Deep RNA sequencing analysis of readthrough gene fusions in human prostate adenocarcinoma and reference samples
Departments of Bioinformatics and Molecular Biology, Genentech, Inc., South San Francisco, California 94080, USA
BMC Medical Genomics 2011, 4:11 doi:10.1186/1755-8794-4-11Published: 24 January 2011
Readthrough fusions across adjacent genes in the genome, or transcription-induced chimeras (TICs), have been estimated using expressed sequence tag (EST) libraries to involve 4-6% of all genes. Deep transcriptional sequencing (RNA-Seq) now makes it possible to study the occurrence and expression levels of TICs in individual samples across the genome.

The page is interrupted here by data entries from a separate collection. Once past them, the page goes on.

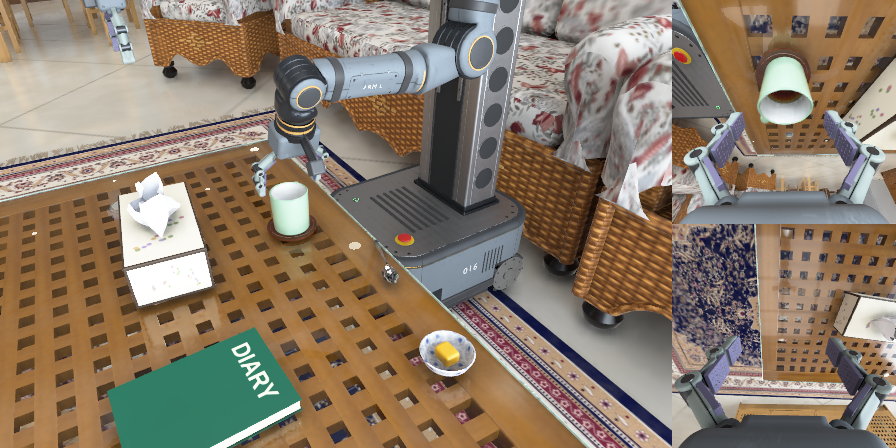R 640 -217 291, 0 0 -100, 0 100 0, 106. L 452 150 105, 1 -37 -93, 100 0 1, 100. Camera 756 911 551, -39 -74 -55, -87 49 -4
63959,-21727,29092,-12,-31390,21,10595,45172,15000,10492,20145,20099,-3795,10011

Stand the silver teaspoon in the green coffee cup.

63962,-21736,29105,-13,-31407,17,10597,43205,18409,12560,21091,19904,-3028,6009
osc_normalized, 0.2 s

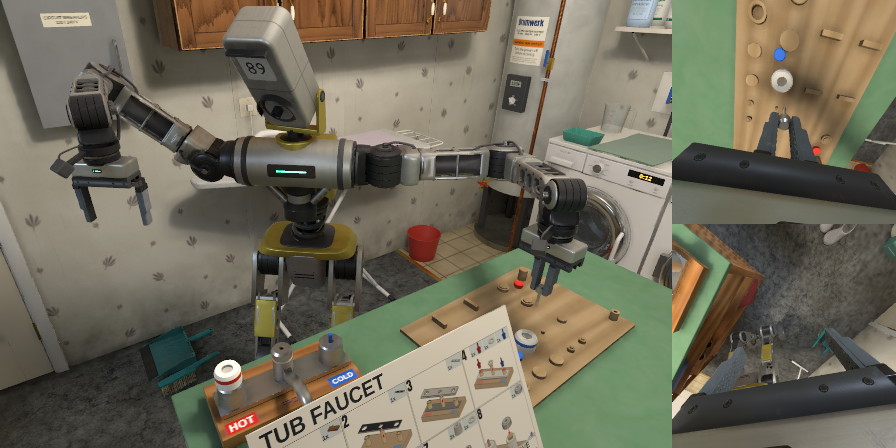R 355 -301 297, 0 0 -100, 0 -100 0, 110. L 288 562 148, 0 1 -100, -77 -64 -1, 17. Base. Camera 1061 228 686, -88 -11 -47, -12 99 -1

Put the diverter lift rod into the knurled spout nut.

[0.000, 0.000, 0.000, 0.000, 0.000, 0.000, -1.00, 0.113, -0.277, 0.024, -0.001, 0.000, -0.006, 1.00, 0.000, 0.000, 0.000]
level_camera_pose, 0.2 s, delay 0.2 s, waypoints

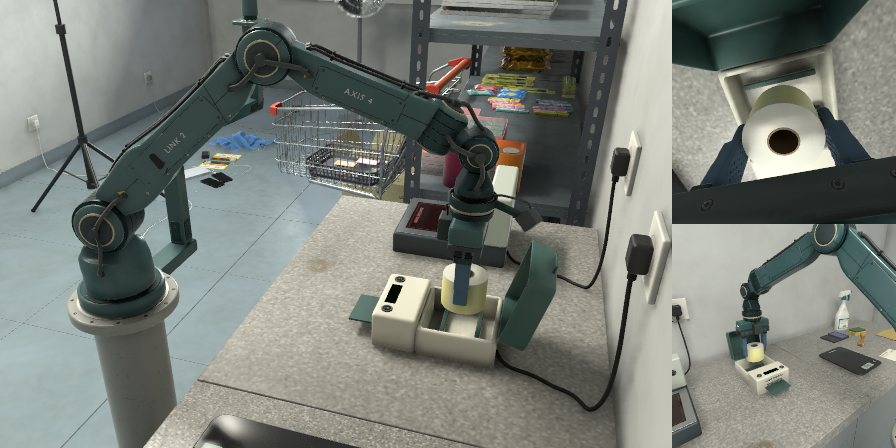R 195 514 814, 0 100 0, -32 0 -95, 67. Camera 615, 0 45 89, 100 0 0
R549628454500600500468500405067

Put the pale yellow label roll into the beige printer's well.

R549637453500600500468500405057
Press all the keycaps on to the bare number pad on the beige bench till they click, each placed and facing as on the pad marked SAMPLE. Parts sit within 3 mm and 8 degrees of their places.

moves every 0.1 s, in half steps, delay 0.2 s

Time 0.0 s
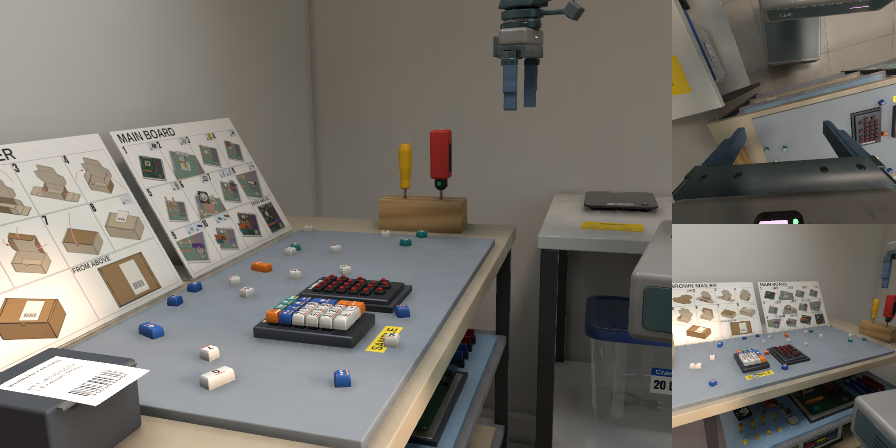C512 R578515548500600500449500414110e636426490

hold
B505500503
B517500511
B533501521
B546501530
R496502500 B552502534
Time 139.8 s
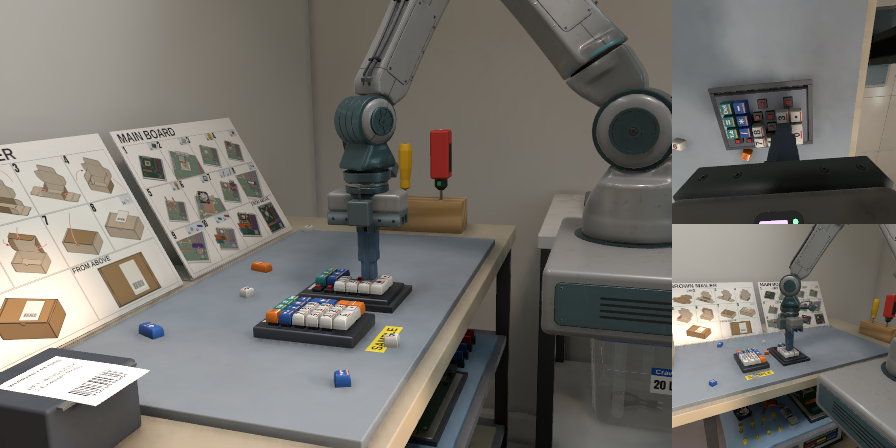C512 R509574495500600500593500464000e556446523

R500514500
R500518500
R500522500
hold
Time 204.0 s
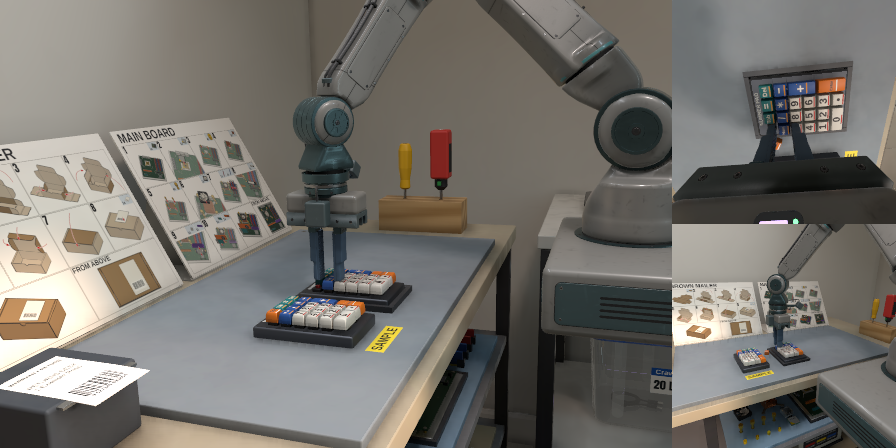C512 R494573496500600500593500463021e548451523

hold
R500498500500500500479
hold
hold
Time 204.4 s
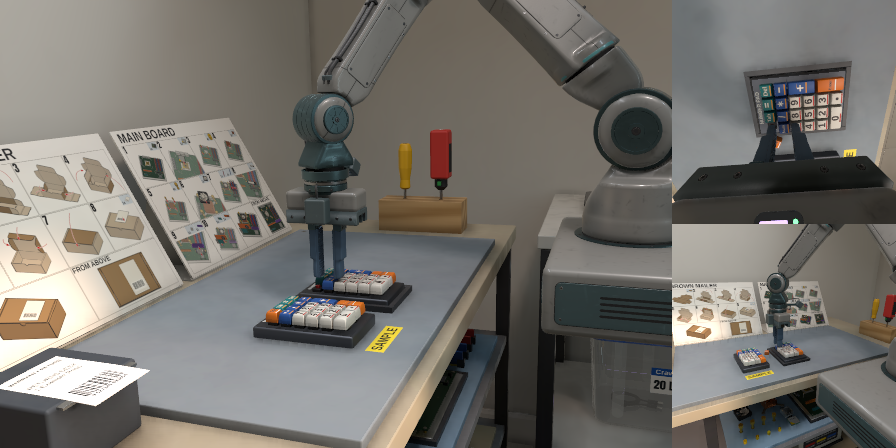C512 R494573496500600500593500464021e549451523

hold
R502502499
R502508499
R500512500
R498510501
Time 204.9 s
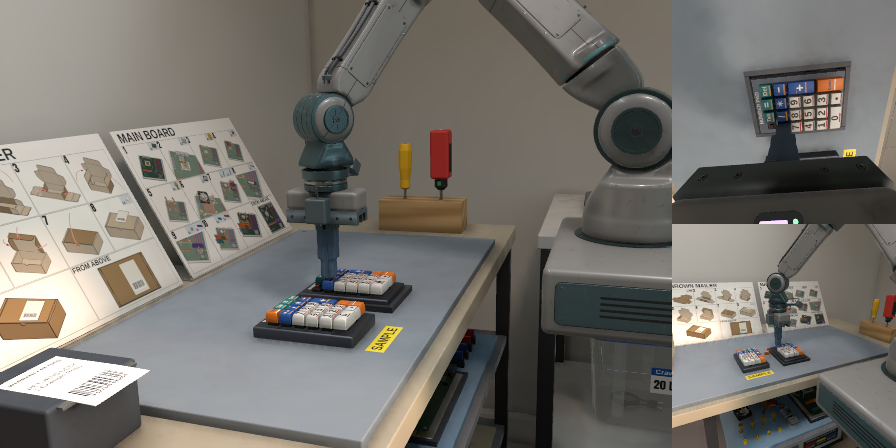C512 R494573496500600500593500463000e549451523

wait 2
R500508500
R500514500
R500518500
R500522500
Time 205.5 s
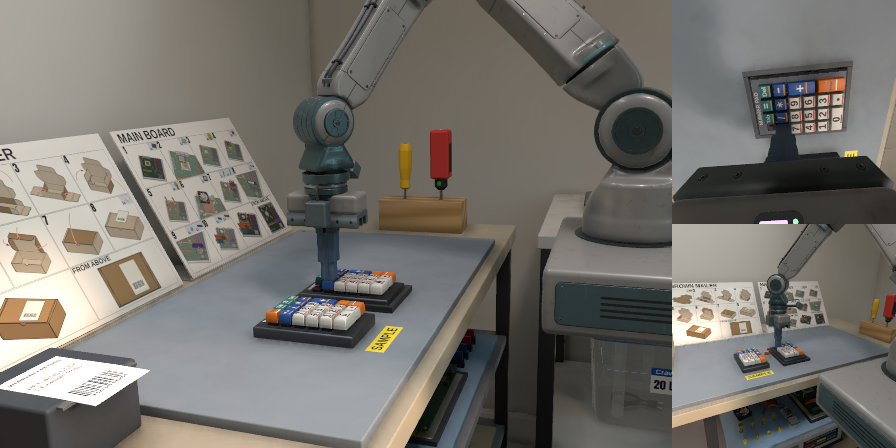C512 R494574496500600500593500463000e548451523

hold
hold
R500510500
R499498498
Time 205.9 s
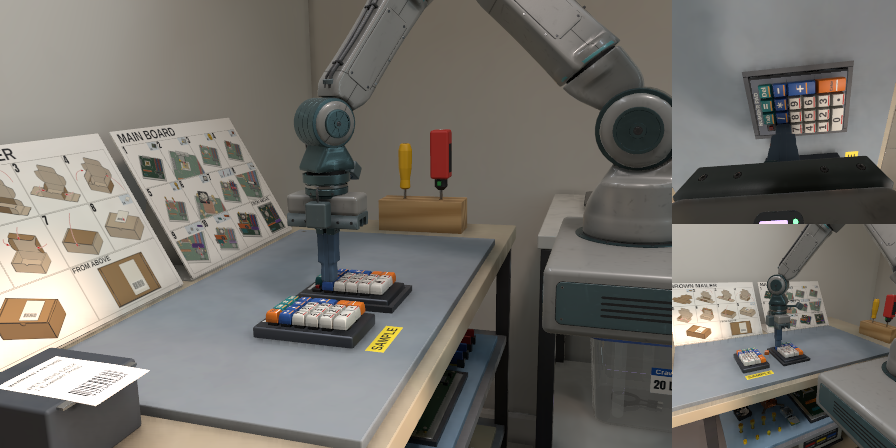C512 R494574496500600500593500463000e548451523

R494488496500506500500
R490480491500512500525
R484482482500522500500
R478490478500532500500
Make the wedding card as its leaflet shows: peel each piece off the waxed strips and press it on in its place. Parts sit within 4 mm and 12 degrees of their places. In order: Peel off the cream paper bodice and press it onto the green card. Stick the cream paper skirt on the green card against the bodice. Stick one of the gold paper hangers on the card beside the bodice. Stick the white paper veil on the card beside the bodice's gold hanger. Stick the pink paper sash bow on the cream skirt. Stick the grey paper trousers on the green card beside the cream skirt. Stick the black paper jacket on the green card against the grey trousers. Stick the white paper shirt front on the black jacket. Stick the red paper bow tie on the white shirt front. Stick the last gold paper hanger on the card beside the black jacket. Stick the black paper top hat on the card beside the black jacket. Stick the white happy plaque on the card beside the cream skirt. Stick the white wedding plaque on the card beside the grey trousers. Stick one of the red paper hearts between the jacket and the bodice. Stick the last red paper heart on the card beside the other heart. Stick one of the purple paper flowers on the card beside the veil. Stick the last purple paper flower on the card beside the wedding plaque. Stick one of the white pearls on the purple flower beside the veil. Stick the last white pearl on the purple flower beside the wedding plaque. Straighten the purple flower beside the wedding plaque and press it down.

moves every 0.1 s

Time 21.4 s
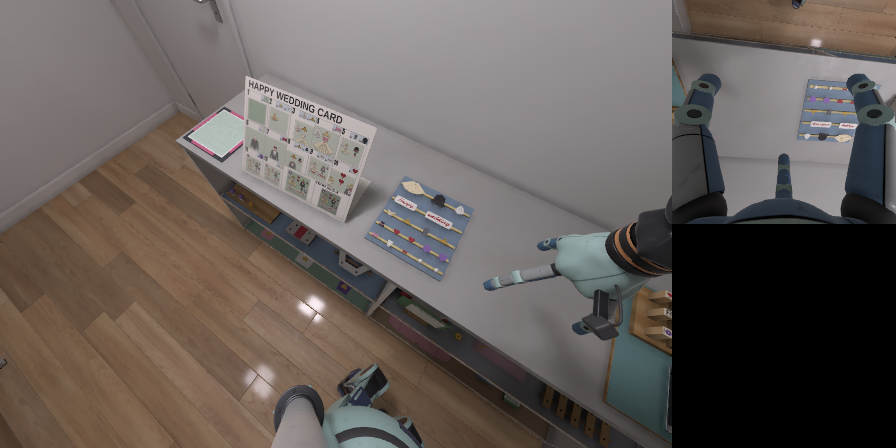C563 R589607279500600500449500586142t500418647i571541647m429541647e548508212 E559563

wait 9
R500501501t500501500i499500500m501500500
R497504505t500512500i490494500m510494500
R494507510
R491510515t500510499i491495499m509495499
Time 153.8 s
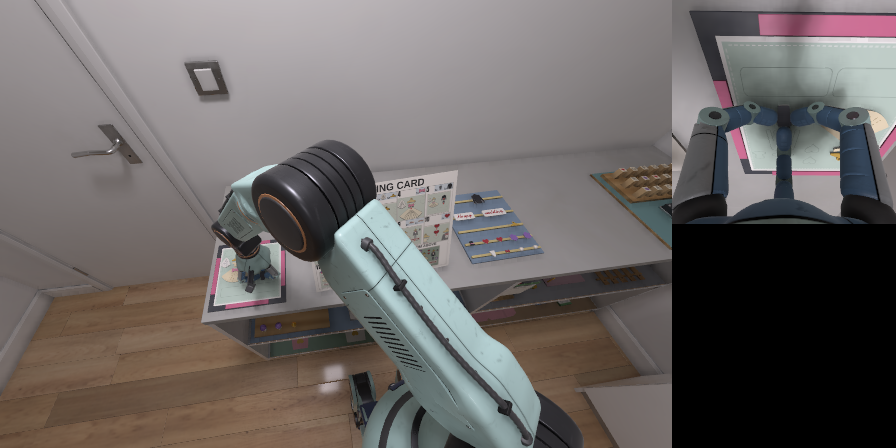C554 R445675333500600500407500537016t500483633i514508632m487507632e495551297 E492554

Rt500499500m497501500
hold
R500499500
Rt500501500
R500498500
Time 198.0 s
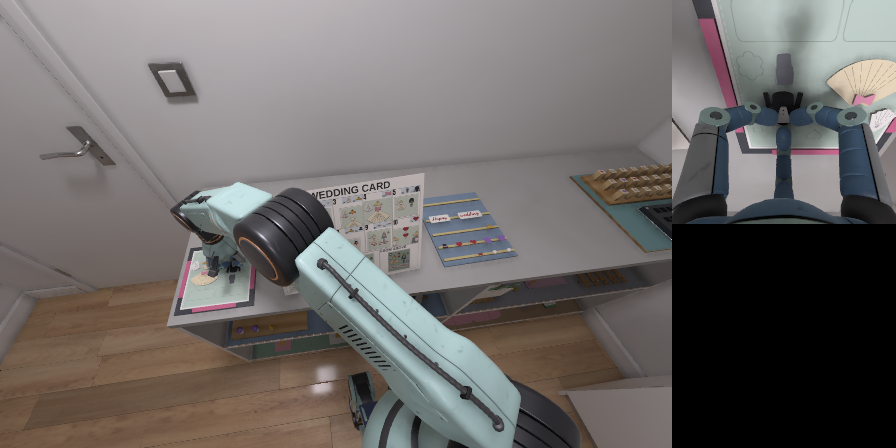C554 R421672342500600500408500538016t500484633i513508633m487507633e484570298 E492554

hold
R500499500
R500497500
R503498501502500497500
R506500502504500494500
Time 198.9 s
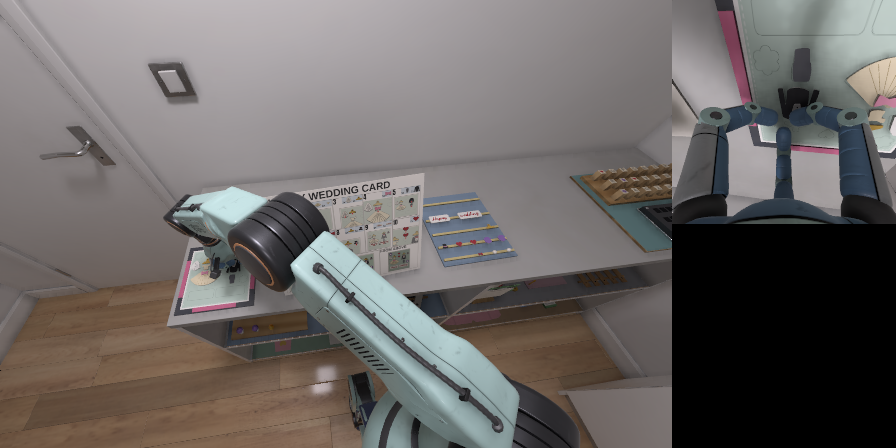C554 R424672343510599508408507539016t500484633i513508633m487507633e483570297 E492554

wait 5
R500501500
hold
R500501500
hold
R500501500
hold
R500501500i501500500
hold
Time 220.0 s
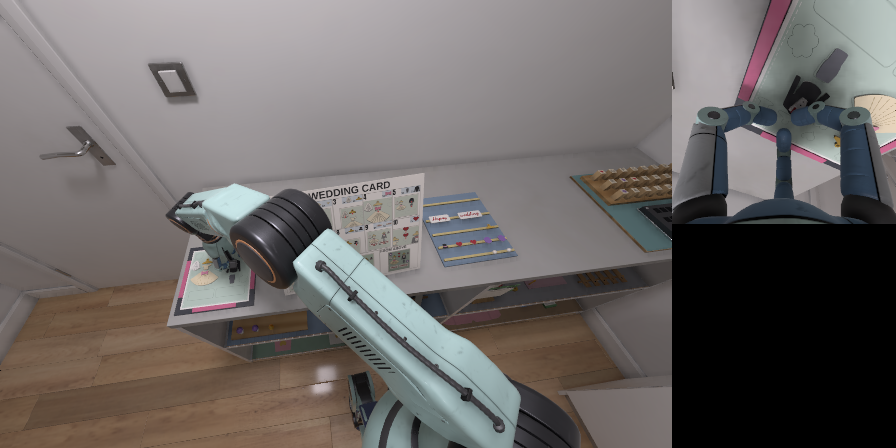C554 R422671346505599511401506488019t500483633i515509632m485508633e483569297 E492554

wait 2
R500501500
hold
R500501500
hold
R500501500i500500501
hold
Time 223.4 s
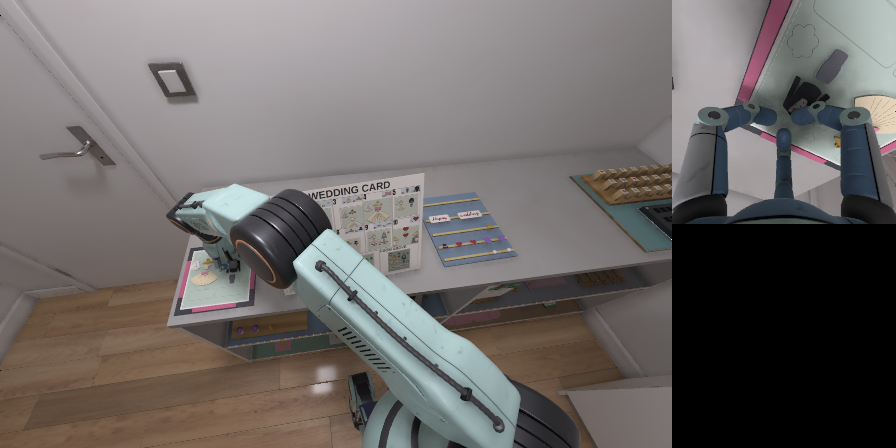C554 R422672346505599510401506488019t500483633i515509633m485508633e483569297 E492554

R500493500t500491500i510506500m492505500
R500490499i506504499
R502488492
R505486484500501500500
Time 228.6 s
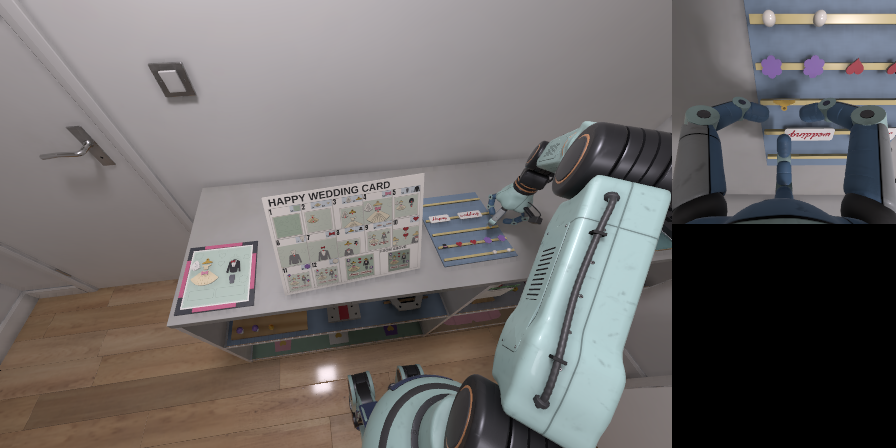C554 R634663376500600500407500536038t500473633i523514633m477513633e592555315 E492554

We performed single-end RNA-Seq on three human prostate adenocarcinoma samples and their corresponding normal tissues, as well as brain and universal reference samples. We developed two bioinformatics methods to specifically identify TIC events: a targeted alignment method using artificial exon-exon junctions within 200,000 bp from adjacent genes, and genomic alignment allowing splicing within individual reads. We performed further experimental verification and characterization of selected TIC and fusion events using quantitative RT-PCR and comparative genomic hybridization microarrays.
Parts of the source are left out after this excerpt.